The CRTC isn’t about to go that far, but it has decided to look into whether there is an undue preference case to be made, in particular with a deal Radio-Canada has with Telus that provides Telus’s Quebec customers “exclusive” free access to the service.
Tou.tv Extra is the $7/month paid version of Tou.tv, which offers premium video programming, including some from broadcasters like Bell Media, TV5, Télé-Québec and V. Radio-Canada says 51.35 hours of content out of 3,500 hours (1.5%) on Tou.tv requires a paid subscription. It’s the main competitor in Quebec to Quebecor’s platform Club Illico. Both services drive subscriptions by premiering original TV series, which usually get a second airing on the associated conventional TV network about a year later.
In the complaint published by the Commission on Thursday, Quebecor argues Tou.tv Extra violates articles 3 and 5 of the Digital Media Exemption Order, which states that a programming service cannot subject a party to an undue preference or disadvantage, and that it cannot “offer television programming on an exclusive or otherwise preferential basis in a manner that is dependent on the subscription to a specific mobile or retail Internet access service.”
Quebecor’s argument is that by exclusively providing Telus customers free access to Tou.tv Extra, Radio-Canada is providing undue preference to Telus and making free access dependent on a subscription to a Telus service. (Telus offers Tou.tv Extra to mobile, internet and Optik TV customers in Quebec.) Radio-Canada does this, Quebecor says, “while short-circuiting the Canadian broadcasting system with taxpayer money” and “creating two-tier public television: enriched content, exclusives and offers first to the better off, and regular content and reruns to the masses.”
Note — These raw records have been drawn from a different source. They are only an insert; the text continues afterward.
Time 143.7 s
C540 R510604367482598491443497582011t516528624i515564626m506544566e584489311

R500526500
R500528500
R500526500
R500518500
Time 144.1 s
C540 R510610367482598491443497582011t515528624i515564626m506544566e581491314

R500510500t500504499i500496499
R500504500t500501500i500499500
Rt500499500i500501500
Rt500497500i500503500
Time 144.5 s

It even goes so far as to say that by encouraging Canadians to leave the regulated system, which would mean less in required contributions to the Canada Media Fund, Radio-Canada “imperils the production of Canadian programming and the very existence of the CMF, one of its main sources of financing.”
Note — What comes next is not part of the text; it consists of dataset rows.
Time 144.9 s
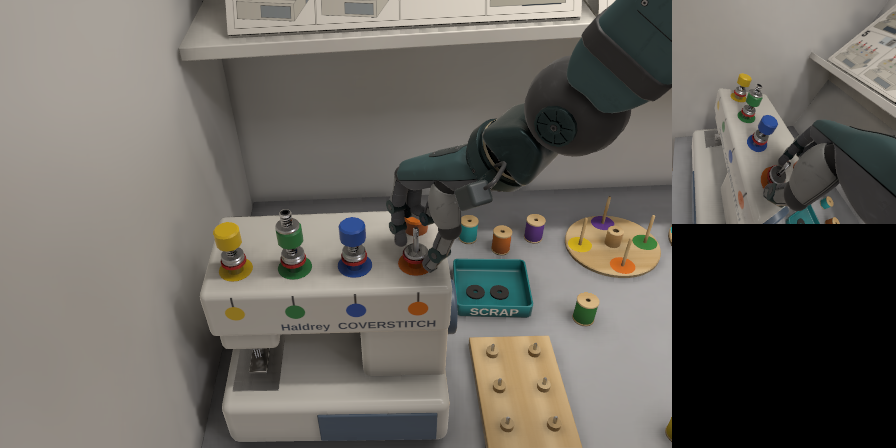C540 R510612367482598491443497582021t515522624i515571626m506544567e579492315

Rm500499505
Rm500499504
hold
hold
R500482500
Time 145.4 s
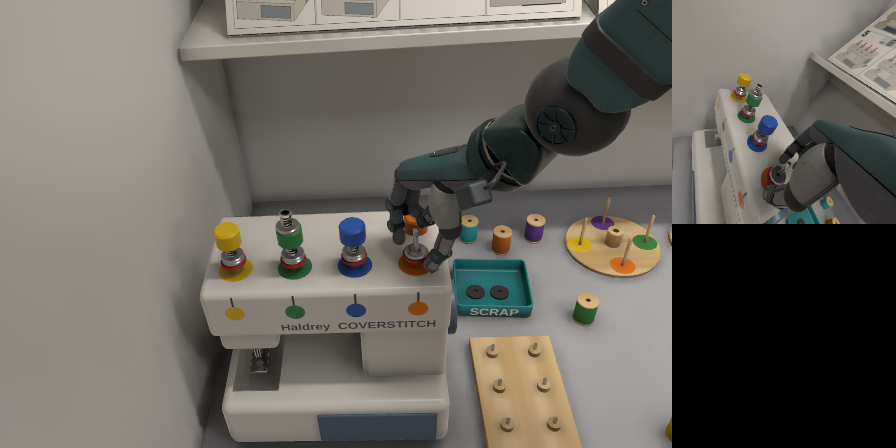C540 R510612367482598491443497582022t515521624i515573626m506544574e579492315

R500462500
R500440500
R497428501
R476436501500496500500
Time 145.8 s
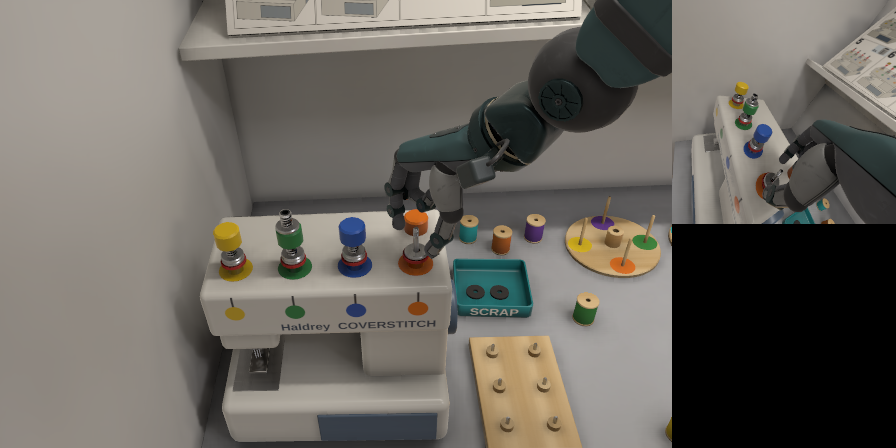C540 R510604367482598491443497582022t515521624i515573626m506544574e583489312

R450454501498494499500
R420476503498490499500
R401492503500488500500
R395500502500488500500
Quebecor also notes that in the CBC’s last licence renewal in 2013, before Tou.tv added a paid tier, the CRTC noted the broadcaster’s digital media undertakings “do not charge Canadians fees to access content that was financed through parliamentary appropriations,” which Quebecor interprets as a condition of acceptance.
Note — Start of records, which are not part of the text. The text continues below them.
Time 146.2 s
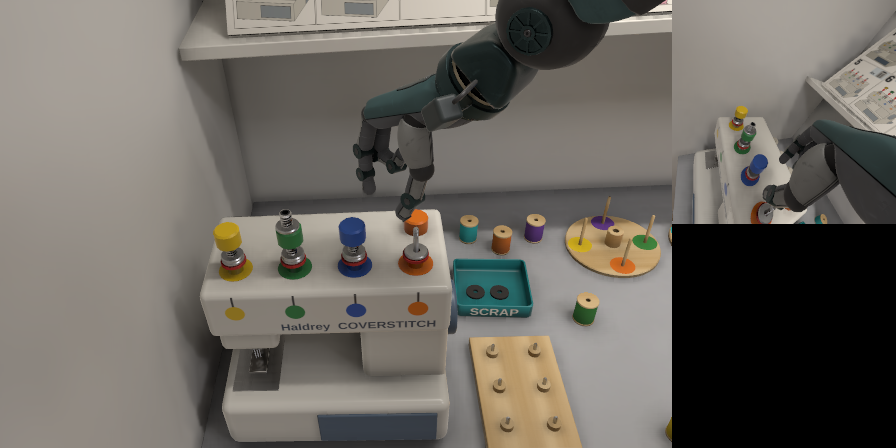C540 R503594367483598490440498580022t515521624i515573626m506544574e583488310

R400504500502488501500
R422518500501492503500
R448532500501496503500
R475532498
The argument about CBC going beyond its mandate seems a bit much for the Commission, which said those issues were best dealt with in the context of the CBC’s licence renewal proceeding, which is currently under way. However, in a letter dated Tuesday it said it would examine whether articles 3 and 5 of the exemption order were violated.
Quebecor argues there was undue preference because “by exploiting this platform, Radio-Canada gives itself a major preference in the form of additional revenue that adds to its many other sources of revenue, to the detriment of Canadian broadcasting distribution undertakings that see their revenues and number of subscribers falling year after year.”
What’s more, the Telus offer “guarantees Radio-Canada a pool of millions of subscribers to its service, encouraging them to leave the regulated broadcasting system while creating unfair competition to BDUs, including Videotron.”
But how does Tou.tv Extra differ from Club Illico, Quebecor’s own streaming service?
“We respectfully argue that this reveals the anticompetitive, frivolous and vexatious character of Quebecor’s argument.” – Bev Kirshenblatt, CBC
Quebecor argues Club Illico is a hybrid video-on-demand service as defined by the CRTC in a 2015 exemption order, and is also distributed through Videotron’s Illico TV service while Tou.tv Extra is not directly distributed through any BDU. Illico is also registered with the CRTC as a HVOD service, while Tou.tv is not.
How that difference matters in this case is not entirely clear. HVOD and DMEO-exempt services have similar rules banning undue preference.
In a response to Quebecor’s complaint, CBC’s executive director, corporate and regulatory affairs Bev Kirshenblatt writes Quebecor was offered the same deal as Telus and made no effort to reach a commercial agreement to offer Tou.tv Extra for free to its customers.
It simply assumes that because Telus markets the deal as “exclusive” it is not available to other companies. “We respectfully argue that this reveals the anticompetitive, frivolous and vexatious character of Quebecor’s argument,” Kirshenblatt writes, demanding that the complaint be thrown out entirely.
Kirshenblatt also notes Rogers reached a similar deal as Telus for Tou.tv, though it did not renew its agreement. CBC’s deals with Telus and other broadcasters were filed confidentially with the commission.
The Part 1 undue preference complaint is open for public comment until February 18th.